Here's the crunch: Cheap power requires new domestic energy supplies and power plants–but this may well produce more pollution and more intrusion on protected lands and waters. We must discourage domestic demand, and we should press for ways to use cleaner coal. But we must also encourage domestic drilling. Let's keep a sense of proportion about this. The oil we could get from the Arctic National Wildlife Refuge would involve exploration in only 2,000 acres–an area nearly half the size of New York's JFK International Airport in a region the size of South Carolina.

Alas, that is but one thorny issue. How can we build new infrastructure, including refineries, pipelines, and electric transmission lines without NIMBY getting in the way–local and regional areas protesting "not in my backyard"?

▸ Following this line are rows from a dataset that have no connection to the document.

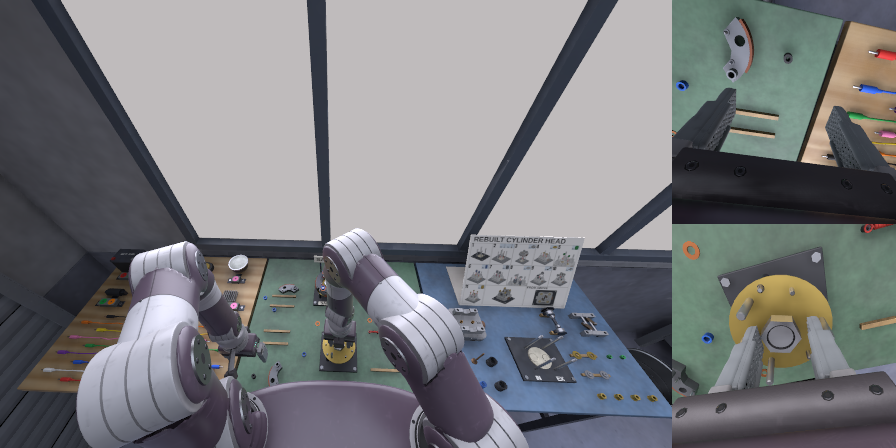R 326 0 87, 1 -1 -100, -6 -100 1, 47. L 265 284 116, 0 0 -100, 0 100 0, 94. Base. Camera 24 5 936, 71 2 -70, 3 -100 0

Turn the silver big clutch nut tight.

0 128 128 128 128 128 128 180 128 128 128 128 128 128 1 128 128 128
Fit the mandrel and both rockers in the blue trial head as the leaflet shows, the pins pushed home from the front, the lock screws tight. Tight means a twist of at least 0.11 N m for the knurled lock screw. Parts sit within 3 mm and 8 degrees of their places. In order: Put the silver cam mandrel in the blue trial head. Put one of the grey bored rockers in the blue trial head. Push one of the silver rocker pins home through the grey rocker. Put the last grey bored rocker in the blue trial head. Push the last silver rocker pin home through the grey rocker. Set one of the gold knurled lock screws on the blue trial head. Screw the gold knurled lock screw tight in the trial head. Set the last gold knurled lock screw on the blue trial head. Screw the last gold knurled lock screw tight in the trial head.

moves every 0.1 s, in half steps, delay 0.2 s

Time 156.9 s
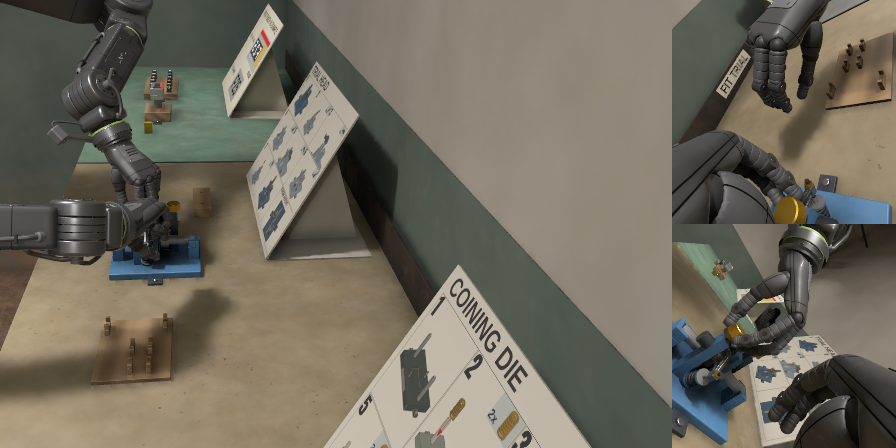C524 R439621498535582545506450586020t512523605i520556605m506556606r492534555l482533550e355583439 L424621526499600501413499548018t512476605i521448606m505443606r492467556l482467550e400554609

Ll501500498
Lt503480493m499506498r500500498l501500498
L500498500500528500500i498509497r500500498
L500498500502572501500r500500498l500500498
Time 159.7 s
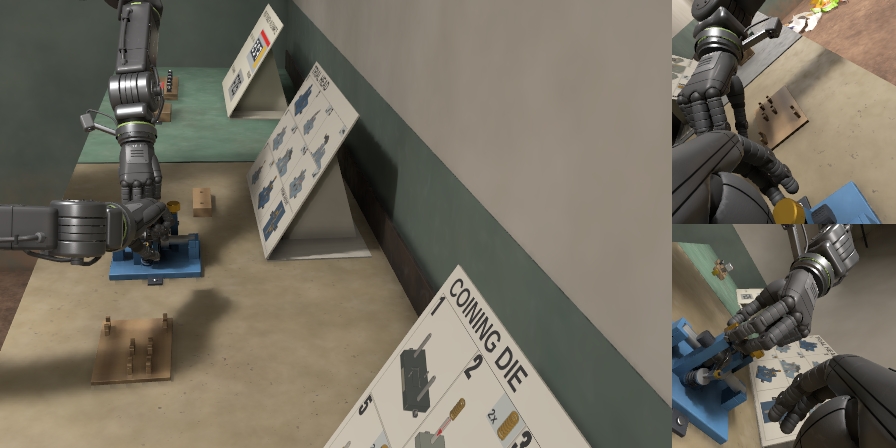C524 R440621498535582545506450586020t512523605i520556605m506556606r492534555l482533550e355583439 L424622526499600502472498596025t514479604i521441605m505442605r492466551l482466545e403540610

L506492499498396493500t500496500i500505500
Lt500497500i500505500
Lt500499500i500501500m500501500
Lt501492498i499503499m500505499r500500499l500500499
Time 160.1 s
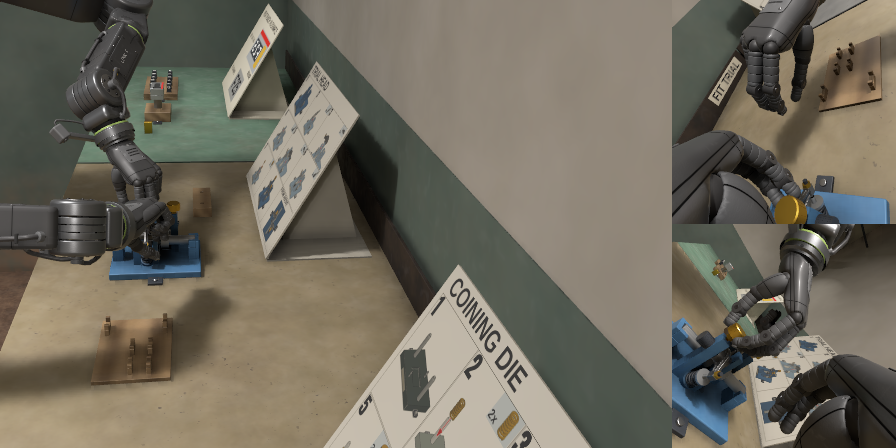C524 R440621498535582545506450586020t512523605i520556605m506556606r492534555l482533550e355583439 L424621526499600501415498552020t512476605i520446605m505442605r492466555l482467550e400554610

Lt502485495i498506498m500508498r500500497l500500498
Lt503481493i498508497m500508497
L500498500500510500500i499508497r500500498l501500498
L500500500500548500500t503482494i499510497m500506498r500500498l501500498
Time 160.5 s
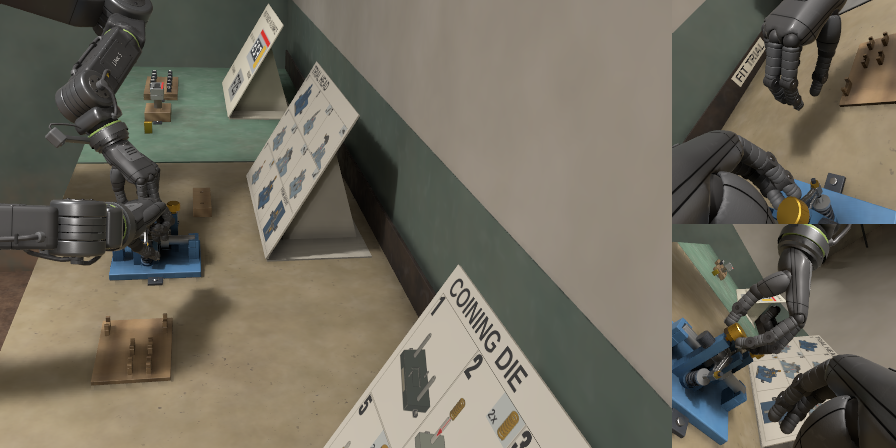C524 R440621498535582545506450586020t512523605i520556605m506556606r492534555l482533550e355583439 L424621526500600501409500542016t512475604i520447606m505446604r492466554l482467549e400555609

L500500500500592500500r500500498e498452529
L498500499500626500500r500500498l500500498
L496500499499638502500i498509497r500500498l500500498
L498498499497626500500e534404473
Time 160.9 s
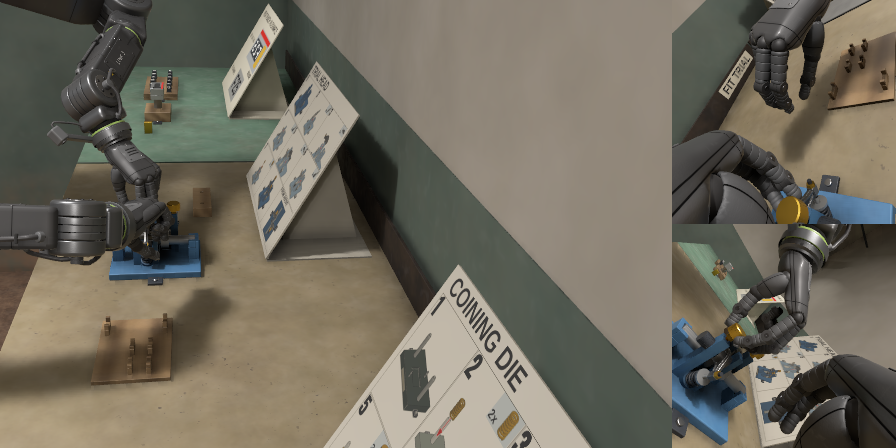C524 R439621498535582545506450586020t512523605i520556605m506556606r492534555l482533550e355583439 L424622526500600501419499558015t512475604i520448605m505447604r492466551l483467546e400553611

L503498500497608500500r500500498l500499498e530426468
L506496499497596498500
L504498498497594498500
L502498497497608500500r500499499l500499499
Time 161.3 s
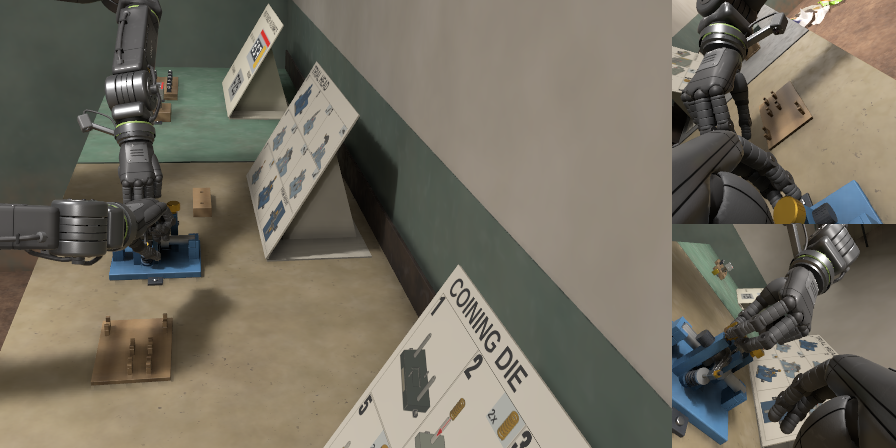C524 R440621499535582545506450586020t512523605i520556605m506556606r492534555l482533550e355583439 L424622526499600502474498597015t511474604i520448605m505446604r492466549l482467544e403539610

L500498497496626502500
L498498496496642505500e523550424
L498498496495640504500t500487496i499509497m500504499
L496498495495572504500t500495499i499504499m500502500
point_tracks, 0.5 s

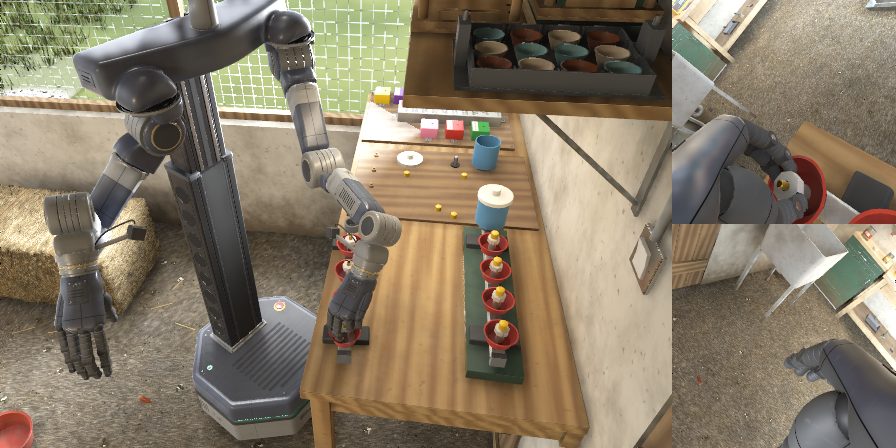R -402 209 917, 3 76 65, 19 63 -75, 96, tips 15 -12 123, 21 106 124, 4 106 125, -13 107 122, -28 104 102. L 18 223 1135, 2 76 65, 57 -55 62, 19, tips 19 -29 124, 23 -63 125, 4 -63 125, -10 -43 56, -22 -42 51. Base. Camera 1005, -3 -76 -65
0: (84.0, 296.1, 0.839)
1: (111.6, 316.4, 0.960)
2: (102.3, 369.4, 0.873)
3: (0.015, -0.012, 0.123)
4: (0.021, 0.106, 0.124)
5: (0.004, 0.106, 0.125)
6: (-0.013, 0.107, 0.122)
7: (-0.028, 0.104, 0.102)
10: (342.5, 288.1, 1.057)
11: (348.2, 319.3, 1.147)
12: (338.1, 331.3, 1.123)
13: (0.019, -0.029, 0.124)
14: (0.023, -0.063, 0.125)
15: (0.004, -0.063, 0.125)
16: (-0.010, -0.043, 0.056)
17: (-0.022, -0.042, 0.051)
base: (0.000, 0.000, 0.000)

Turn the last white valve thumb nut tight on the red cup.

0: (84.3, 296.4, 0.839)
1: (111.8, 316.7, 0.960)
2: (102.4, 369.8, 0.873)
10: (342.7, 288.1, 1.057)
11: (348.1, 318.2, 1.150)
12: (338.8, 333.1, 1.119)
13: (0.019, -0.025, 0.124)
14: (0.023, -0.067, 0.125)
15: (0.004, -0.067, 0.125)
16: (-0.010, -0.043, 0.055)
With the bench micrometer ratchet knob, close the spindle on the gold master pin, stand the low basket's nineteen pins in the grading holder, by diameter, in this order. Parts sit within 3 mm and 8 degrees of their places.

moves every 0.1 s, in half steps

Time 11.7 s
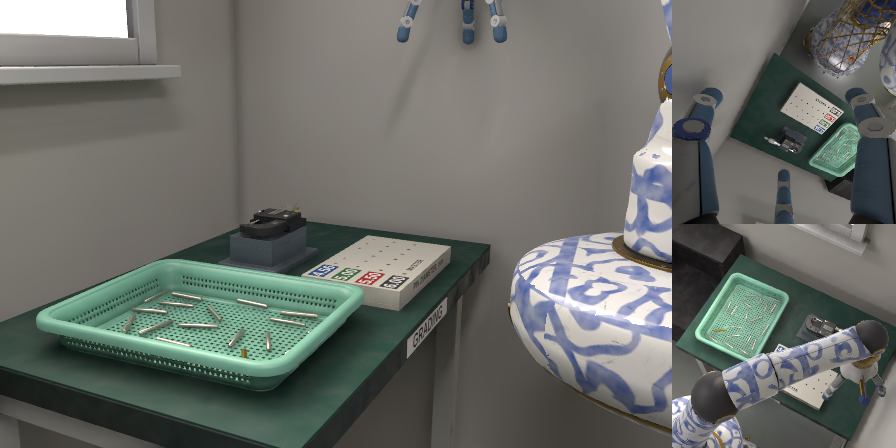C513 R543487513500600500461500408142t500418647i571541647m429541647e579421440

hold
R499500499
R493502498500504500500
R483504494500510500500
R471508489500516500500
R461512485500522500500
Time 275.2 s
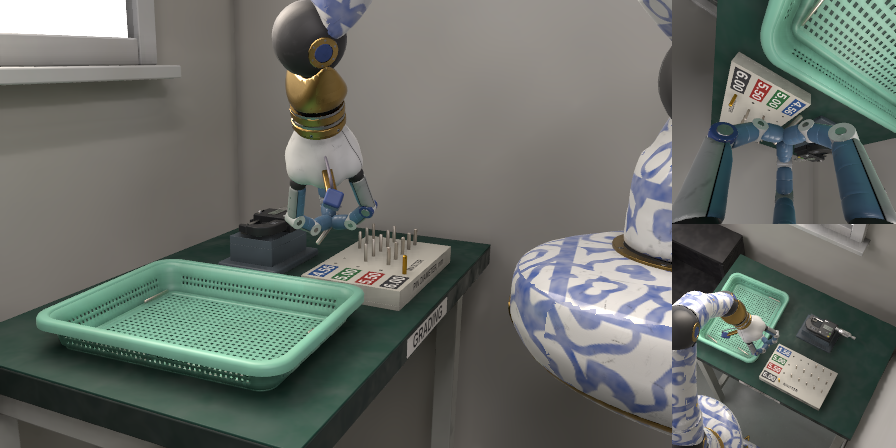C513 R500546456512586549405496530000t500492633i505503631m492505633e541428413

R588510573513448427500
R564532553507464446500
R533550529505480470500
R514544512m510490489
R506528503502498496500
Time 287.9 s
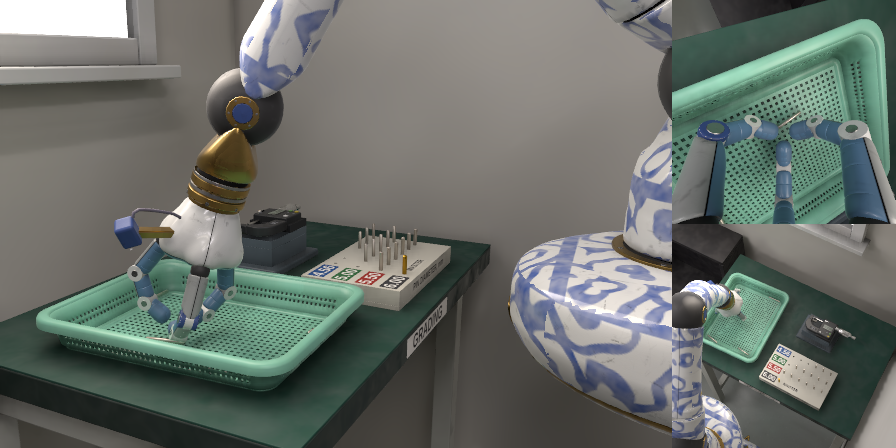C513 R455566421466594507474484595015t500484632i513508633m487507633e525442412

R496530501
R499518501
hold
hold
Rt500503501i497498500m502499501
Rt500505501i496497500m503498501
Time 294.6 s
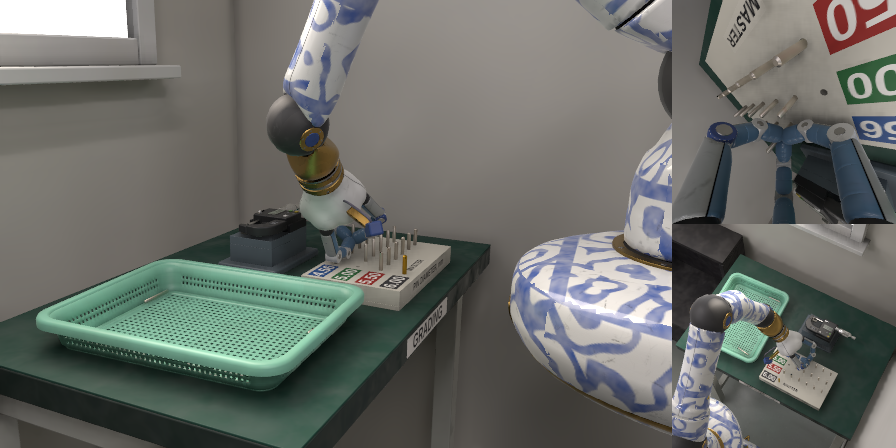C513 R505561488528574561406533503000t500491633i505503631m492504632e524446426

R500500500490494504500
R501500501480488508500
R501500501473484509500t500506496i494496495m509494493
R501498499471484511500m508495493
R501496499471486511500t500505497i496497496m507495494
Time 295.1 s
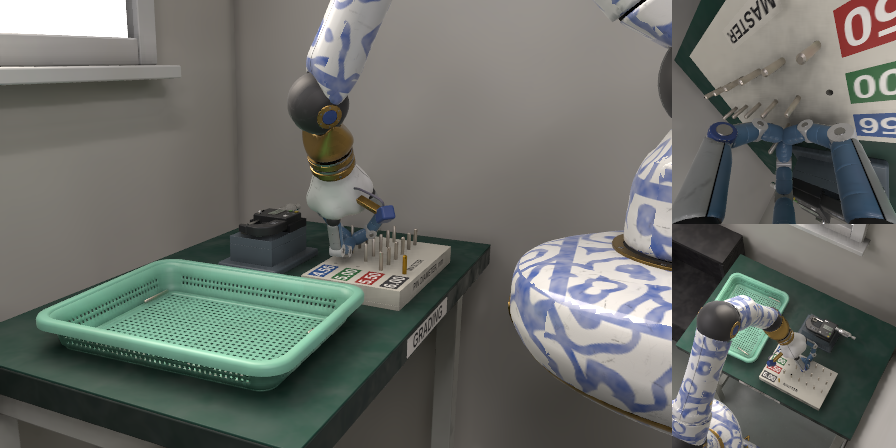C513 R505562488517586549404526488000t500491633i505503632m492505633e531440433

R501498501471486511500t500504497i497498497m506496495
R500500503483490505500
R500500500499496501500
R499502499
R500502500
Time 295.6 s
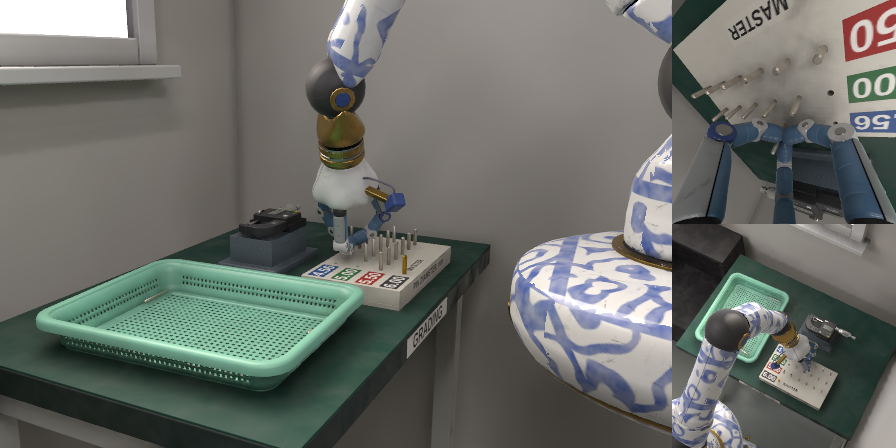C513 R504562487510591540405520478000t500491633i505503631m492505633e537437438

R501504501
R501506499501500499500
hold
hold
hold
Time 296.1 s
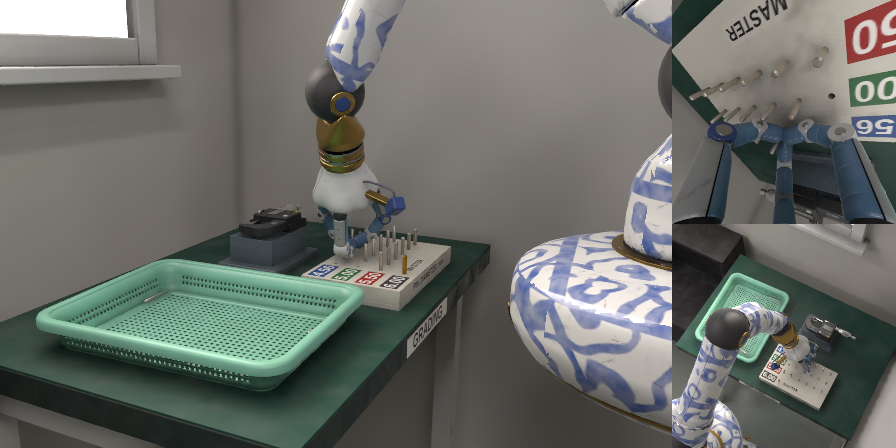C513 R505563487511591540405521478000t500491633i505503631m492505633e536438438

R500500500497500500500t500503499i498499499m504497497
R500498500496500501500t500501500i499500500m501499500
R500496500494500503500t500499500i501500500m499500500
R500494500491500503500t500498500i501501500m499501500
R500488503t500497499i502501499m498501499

Conservation is almost an official dogma. But Democrats, Republicans–and most Americans–are unwilling to face up to what it really means. We talk the talk of conservation, but we don't walk the walk. Look at the proliferation of sport-utility vehicles. Or the massive air conditioners cooling ever larger homes. Each day, it seems, the gap grows between what we say and what we do. There's a hope that somehow we will repeat the conservation savings achieved after the oil crisis of the 1970s, but it is an illusion. Then, we started with a situation marked by shameful waste and high prices; most savings were enforced in the early 1980s when we had very high energy prices to deter consumption.

Individuals can have it all ways, turning on the power while protesting about power stations and protected lands. Government can't indulge in such self-indulgent fantasies. The Bush energy program must be taken seriously. Its goal is to relieve the strain on infrastructure, eliminate the current supply bottlenecks, and avoid California-style price spikes. We gamble with all our futures if we become do-nothings, pitting energy against the environment and accepting the paralysis ordained by environmental theology. We cannot conserve our way out of the energy hole. We cannot drill our way out of it. The hard truth is that we must do both–or face both blackouts and blackmail.